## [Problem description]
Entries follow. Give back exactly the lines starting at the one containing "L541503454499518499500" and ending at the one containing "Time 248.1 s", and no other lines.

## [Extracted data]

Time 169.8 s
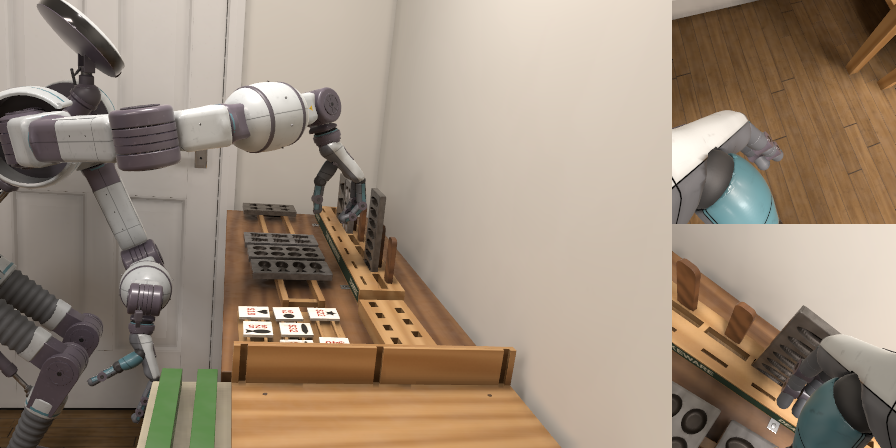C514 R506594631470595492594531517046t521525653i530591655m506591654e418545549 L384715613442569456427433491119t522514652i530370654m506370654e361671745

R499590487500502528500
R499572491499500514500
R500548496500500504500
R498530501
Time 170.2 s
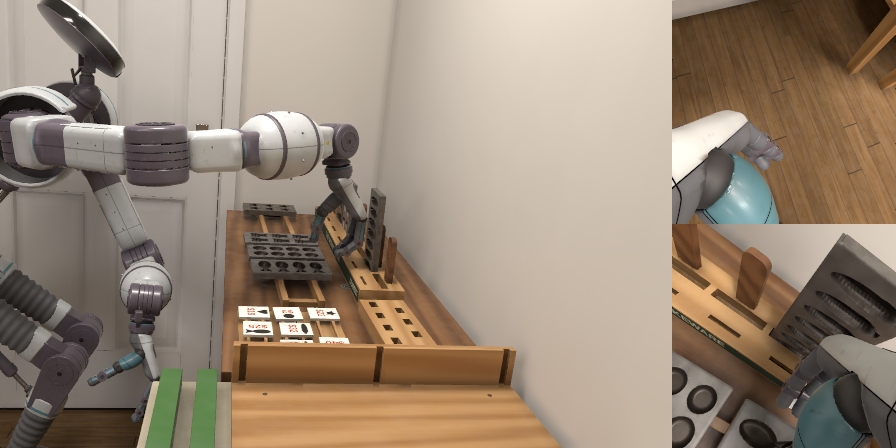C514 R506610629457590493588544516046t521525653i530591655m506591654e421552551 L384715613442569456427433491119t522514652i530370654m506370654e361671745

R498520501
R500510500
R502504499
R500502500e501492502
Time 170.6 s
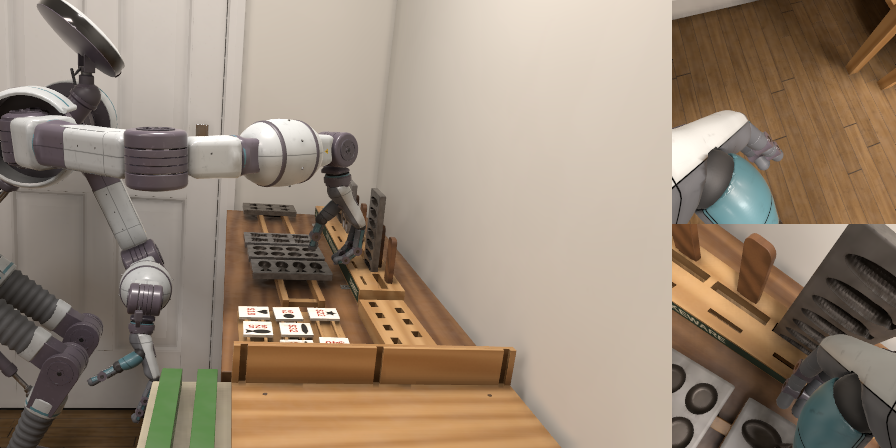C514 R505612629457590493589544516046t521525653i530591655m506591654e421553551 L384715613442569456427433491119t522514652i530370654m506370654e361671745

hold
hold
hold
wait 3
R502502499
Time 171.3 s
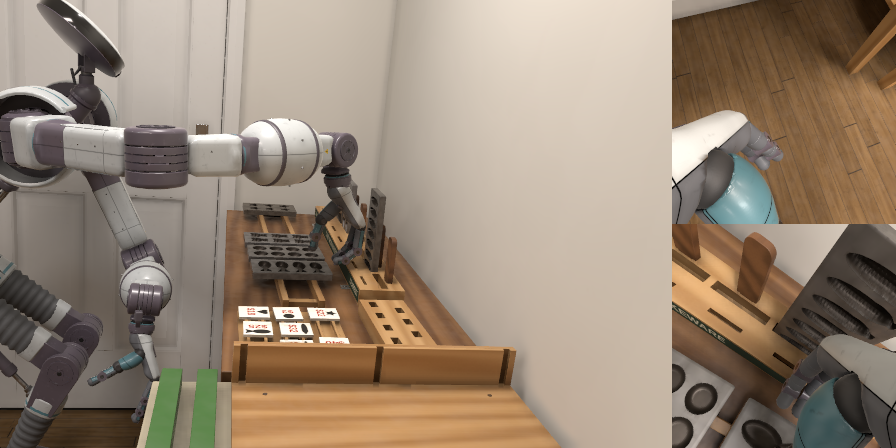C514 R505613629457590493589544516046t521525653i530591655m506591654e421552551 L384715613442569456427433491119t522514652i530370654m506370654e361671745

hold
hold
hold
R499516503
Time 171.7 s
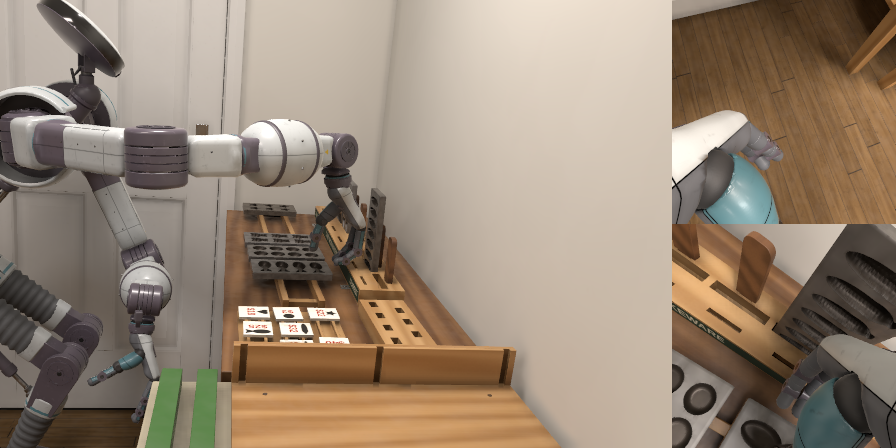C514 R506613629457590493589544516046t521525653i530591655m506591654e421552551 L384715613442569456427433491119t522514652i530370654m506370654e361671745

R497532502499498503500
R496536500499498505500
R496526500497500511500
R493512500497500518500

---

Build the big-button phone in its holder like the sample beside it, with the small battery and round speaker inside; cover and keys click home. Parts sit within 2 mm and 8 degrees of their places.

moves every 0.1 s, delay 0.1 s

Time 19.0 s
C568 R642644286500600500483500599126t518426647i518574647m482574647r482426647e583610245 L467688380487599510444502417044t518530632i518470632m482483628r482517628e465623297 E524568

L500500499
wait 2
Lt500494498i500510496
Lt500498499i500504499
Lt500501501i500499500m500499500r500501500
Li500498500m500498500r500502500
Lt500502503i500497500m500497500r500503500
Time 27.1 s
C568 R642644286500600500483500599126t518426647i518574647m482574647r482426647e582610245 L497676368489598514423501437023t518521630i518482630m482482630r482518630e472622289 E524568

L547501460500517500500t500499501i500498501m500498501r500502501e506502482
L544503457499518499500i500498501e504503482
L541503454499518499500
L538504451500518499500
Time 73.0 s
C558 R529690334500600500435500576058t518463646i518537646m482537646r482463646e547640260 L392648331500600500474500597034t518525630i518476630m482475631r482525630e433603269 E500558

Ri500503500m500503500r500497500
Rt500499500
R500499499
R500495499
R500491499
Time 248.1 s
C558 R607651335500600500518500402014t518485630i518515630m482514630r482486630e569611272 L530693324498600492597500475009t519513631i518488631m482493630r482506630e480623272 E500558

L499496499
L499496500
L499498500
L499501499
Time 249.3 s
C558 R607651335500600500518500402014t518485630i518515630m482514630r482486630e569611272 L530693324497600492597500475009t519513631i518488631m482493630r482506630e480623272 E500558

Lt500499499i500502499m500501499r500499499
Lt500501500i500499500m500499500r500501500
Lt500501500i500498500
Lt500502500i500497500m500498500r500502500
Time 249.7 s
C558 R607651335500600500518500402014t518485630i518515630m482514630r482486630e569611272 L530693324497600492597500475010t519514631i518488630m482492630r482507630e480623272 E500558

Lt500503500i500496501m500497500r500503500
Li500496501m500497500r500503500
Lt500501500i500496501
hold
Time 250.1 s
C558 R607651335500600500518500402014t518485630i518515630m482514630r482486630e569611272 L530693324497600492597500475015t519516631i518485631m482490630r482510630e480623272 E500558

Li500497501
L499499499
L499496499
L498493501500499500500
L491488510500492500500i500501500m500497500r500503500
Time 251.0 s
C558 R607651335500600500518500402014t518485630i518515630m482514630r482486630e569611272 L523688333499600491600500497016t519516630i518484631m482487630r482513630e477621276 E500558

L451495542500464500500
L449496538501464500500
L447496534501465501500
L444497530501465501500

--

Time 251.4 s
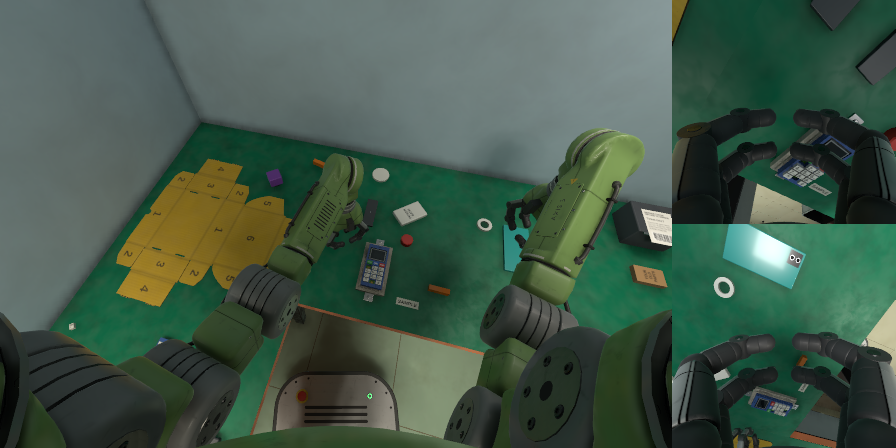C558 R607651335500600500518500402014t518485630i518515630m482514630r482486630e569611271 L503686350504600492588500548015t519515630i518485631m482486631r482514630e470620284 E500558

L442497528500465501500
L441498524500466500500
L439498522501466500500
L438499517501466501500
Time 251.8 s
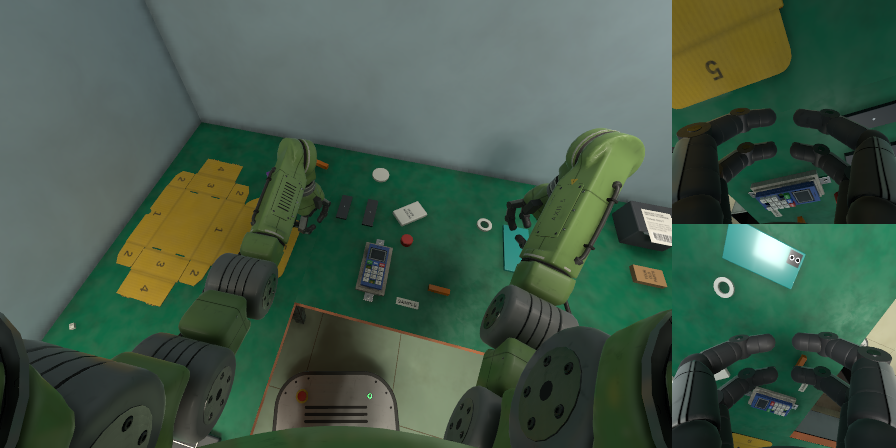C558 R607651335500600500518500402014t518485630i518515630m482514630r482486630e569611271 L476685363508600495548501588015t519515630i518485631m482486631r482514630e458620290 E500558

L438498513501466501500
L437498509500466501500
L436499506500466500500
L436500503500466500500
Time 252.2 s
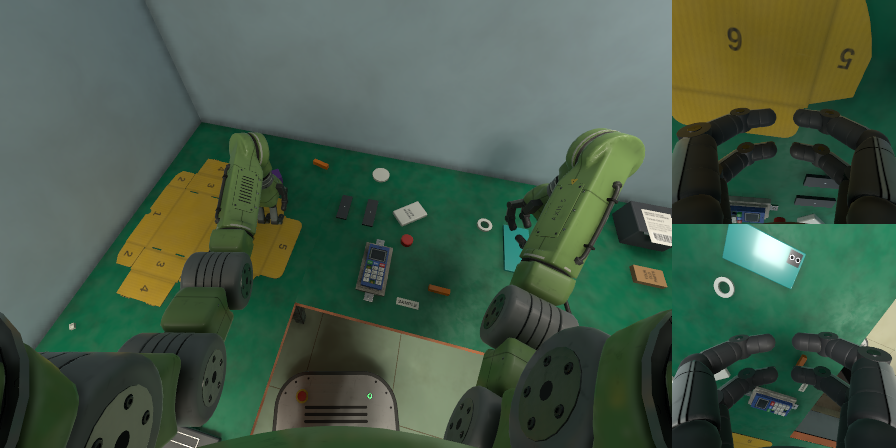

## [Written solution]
L541503454499518499500
L538504451500518499500
Time 73.0 s
C558 R529690334500600500435500576058t518463646i518537646m482537646r482463646e547640260 L392648331500600500474500597034t518525630i518476630m482475631r482525630e433603269 E500558

Ri500503500m500503500r500497500
Rt500499500
R500499499
R500495499
R500491499
Time 248.1 s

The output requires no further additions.